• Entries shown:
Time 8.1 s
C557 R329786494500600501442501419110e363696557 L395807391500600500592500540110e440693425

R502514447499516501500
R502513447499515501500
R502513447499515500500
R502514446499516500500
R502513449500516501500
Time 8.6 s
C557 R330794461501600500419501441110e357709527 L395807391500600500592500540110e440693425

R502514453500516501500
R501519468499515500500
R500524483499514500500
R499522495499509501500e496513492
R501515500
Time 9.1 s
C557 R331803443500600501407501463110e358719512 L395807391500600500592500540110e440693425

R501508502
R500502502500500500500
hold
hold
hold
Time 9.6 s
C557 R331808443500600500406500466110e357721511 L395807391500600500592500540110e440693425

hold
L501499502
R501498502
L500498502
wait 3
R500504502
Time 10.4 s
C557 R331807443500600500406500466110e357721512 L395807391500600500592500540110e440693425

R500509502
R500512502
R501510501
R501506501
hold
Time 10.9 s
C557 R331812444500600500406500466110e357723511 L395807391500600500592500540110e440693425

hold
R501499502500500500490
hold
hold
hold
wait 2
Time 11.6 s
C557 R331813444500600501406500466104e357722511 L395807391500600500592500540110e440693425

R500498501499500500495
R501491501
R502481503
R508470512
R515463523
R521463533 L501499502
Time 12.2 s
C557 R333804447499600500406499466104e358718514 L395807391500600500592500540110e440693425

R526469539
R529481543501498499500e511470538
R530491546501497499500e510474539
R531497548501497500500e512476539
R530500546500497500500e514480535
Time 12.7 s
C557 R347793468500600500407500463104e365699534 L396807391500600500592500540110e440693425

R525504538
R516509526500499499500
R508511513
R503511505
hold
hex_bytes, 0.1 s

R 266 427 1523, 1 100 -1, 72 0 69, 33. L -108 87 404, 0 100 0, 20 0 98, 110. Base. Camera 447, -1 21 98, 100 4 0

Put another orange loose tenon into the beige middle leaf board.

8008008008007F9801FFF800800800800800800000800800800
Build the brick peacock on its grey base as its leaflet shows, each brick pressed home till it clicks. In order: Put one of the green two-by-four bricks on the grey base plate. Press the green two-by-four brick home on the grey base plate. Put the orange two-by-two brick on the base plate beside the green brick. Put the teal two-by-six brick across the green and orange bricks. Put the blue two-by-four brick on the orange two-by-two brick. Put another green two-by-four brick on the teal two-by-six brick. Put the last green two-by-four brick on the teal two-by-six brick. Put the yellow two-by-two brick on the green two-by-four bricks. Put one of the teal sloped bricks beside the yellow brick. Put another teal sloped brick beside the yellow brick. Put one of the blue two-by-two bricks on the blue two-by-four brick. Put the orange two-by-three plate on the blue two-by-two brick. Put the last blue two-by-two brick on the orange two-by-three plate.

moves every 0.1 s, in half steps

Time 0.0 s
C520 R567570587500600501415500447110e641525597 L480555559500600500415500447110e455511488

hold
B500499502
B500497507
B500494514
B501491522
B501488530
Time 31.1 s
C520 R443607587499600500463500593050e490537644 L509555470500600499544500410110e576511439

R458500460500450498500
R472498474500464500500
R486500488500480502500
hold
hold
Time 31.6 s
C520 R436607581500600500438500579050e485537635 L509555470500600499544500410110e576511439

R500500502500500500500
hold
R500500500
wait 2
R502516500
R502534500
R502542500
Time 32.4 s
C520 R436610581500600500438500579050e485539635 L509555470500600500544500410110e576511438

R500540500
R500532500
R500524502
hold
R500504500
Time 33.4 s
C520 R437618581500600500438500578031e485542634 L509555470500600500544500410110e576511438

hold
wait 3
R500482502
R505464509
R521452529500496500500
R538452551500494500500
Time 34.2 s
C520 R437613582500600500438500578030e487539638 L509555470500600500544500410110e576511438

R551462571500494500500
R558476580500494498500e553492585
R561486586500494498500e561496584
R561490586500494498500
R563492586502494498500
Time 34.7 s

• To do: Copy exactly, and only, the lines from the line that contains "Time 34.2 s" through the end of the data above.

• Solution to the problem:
Time 34.2 s
C520 R437613582500600500438500578030e487539638 L509555470500600500544500410110e576511438

R551462571500494500500
R558476580500494498500e553492585
R561486586500494498500e561496584
R561490586500494498500
R563492586502494498500
Time 34.7 s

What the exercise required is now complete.